As technology and business advance, growing ever closer together, customers and suppliers are gaining an unprecedented access to foreign markets they were never able to reach before. Companies are finding themselves competing, and managing activities on an increasingly global scale, facing unexpected challenges and wholesale disruptions that just weren’t a concern a decade or two ago.
The supply chain in particular is an oft underappreciated function that is particularly exposed to economic upheaval, changing customer demand and other risk factors both internally and externally. Considering the importance of a smoothly functioning supply chain to a company’s continued operation, it is becoming more and more important for managers to be able to identify, quantify and mitigate the many risks they face. Indeed, a recently concluded Chartered Institute of Procurement and Supply (CIPS) study shows that global supply chain risk is currently at its highest point since 2013, with economic and environmental instability apparent in regions across the globe.
Here are some of the main key factors affecting the global supply chain currently.
These vulnerabilities reflect a diverse set of global challenges facing companies. The effects of economic slowdown and political upheaval are particularly impactful on the supply chain. As currency fluctuations, instability in demand and prices, changing labor costs and inflationary pressures make it impossible for firms to accurately plan their investment in foreign markets.
For many companies, this means they must instead opt for a shorter and simpler supply chain. If outside procurement is necessary, companies must keep close communications with suppliers to ensure they are flexible enough to monitor, and quickly react to changes in the market.
These risks can be both internal and external. Natural disasters and other extreme weather conditions comprise the bulk of external environmental risks companies will face. Earthquakes, flooding, winter storms and tornadoes can close off airports, docks and roads making delaying the shipment of goods and making it impossible to arrange travel and communication in and out of supplying countries.
Internal risks can arise from improper health and safety and goods management procedures. These can cause fires, spills, chemical leaks and other environmental hazards that result in the shutdown of storage or shipping facilities.
While weather conditions may be impossible to account for, reaction times and recovery plans can be developed that establish a list of guidelines and expectations for your supplier in the case of these sorts of disruptions. It is important that good communication systems are in place, and that contracts make reference to possible delays due to environmental factors
Terrorism, government policy changes, systematic corruption and energy crises. These are just some of the geopolitical issues facing firms that operate in the international marketplace. If a country pulls out of a mutually beneficial trade deal or starts to pursue protectionist policies it can severely affect the terms of your international dealings. While the possibility of expensive shipments being commandeered, or a delivery channel being closed due to security threats is also a very real possibility.
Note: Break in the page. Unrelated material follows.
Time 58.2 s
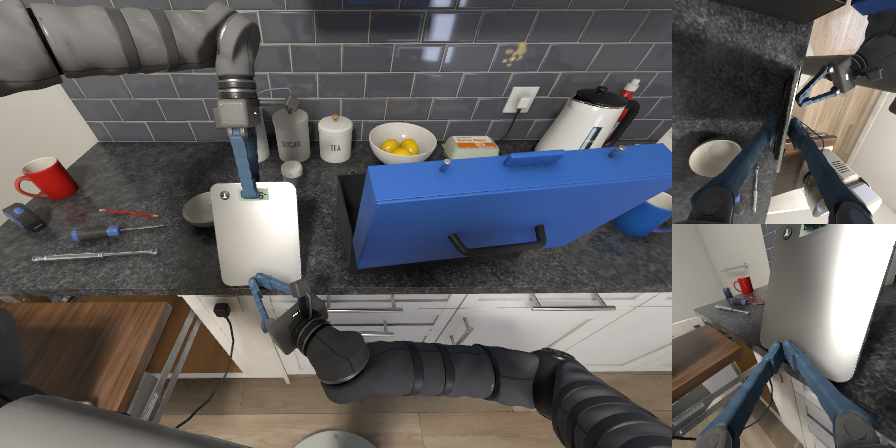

It is important that companies are aware of the political trends in the country they are receiving supply from. Technology can be used to develop an overall picture of possible risks, while certain insurance policies will cover companies against the threat of embargoes or cancelled licenses. It may be necessary to establish an on-ground presence through an IOR or EOR to ensure the delivery of goods at agreed prices.
Trusting a vital part of your business operations to an outside party means you are vulnerable to issues such as inaccurate or delayed shipment, erratic communications, unresponsive and inflexible operations and even the threat of a supplier going out of business. It is important for firms to conduct due diligence and screening before selecting suppliers and to carry out periodic assessments to ensure there are no changes in compliance or delivery of goods. It is important that companies work with suppliers to establish an awareness of areas of potential risk, so that both firms can take steps to mitigate them.